Menu Lettres

« Élévation »

Au-dessus des étangs, au-dessus des vallées,

Des montagnes, des bois, des nuages, des mers,

Par delà le soleil, par delà les éthers,

Par delà les confins des sphères étoilées,

Mon esprit, tu te meus avec agilité,

Et, comme un bon nageur qui se pâme dans l’onde,

Tu sillonnes gaîment l’immensité profonde

Avec une indicible et mâle volupté.

Envole-toi bien loin de ces miasmes morbides ;

Va te purifier dans l’air supérieur,

Et bois, comme une pure et divine liqueur,

Le feu clair qui remplit les espaces limpides.

Derrière les ennuis et les vastes chagrins

Qui chargent de leur poids l’existence brumeuse,

Heureux celui qui peut d’une aile vigoureuse

S’élancer vers les champs lumineux et sereins ;

Celui dont les pensers, comme des alouettes,

Vers les cieux le matin prennent un libre essor,

- Qui plane sur la vie, et comprend sans effort

Le langage des fleurs et des choses muettes.

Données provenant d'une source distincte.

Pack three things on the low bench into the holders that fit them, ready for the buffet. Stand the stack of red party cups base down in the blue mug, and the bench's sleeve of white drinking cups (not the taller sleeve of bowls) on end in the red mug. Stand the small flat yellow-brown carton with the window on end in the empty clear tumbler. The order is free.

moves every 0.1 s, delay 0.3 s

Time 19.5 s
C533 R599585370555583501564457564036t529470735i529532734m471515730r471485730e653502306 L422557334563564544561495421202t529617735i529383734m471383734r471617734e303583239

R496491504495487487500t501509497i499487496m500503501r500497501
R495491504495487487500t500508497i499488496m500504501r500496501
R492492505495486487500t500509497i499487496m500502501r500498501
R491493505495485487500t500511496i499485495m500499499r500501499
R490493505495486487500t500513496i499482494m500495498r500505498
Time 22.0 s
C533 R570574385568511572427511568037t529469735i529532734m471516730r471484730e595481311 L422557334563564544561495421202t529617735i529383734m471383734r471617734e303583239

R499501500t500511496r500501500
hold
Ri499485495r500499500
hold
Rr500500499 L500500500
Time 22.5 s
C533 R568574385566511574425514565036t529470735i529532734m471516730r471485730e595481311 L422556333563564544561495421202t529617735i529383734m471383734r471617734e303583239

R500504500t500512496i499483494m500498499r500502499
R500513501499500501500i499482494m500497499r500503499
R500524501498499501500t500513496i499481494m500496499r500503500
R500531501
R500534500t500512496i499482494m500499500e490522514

            Ce poème est avant tout remarquable par la sensation de mouvement qu’il fait naître chez le lecteur. On remarque ainsi une forte utilisation du champ lexical du déplacement : « par delà », « sillonnes », « agilité », « envole », « plane »… Le mouvement est également évoqué par la gradation de la première strophe : on passe des « étangs » aux vallées », des « vallées aux « montagnes », des « montagnes » aux « bois », puis aux « mers » avant de dépasser les « confins » des « sphères étoilées » en passant par le « soleil » et les « éthers ». Tout au long du poème, de nombreuses indications de lieux maintiennent cette impression : « dans l’onde » (v.6), « bien loin de ces miasmes morbides » (v.9), « dans l’air supérieur » (v.10), « vers les champs lumineux et sereins » (v.16)…

À la première lecture, le mouvement apparaît tout d’abord uniquement ascensionnel, et le poème entier semble dégager des idées positives. Le lecteur est trompé par les trois premiers quatrains qui décrivent un passage des « étangs » (qui stagnent) et des « vallées » (qui enferment) aux « montagnes » (qui se dressent vers l’immensité du ciel) et les « mers », qui, par leur immensité, évoquent la liberté. L’emploi de termes comme « agilité » (v.5), « bon nageur » (v.6), « gaîment » (v.7), « volupté » (v.8) achèvent de donner aux lecteurs l’idée que l’esprit du poète et le sien ne font qu’un et s’élancent vers les « espaces limpides ».

            Cependant il suffit d’observer le changement de personne au quatrième quatrain pour constater que le poète a échoué dans sa quête de liberté : il arrête de tutoyer son « esprit » pour vanter « celui qui peut (…) s’élancer vers les champs lumineux et sereins ». Nous sommes donc redescendus sur terre, au niveau des « étangs », des « vallées » et des « miasmes putrides », et nous observons, ou plutôt évoquons, la chance qu’aurait celui qui réussirait à atteindre l’objectif qu’il s’est fixé. Nous n’échappons donc pas aux « ennuis » et aux « vastes chagrins » (v.13), à notre « existence brumeuse » (v.14), et nous ne pouvons pas nous « purifier », cloués au sol près des « miasmes morbides ». Ce sentiment d’échec est d’autant plus fort que l’on sait que jamais personne ne pourra atteindre « les champs lumineux et sereins » : est-il possible de boire le « feu clair qui remplit les espaces limpides » ou de « comprendre sans effort/ le langage des fleurs et des choses muettes » ? Qui peut boire du feu ou parler aux fleurs et aux cailloux ? Baudelaire a employé ces oppositions (l’oxymore « feu clair » et l’antithèse « le langage des (…) choses muettes ») pour nous ramener à notre condition d’hommes, esclaves de nos vices et de notre société.

Ce poème constitue donc une bonne évocation du fameux « spleen baudelairien », qui repose sur la conscience que le monde est injuste, que la société telle qu’elle est n’est qu’un échec, et sur la conviction que rien, absolument rien, ne pourra y changer quelque chose, toute tentative pour ce faire portant la germe de son propre échec, puisque, comme Baudelaire le pensait, le Mal est présent partout, même dans la vertu et les plaisirs.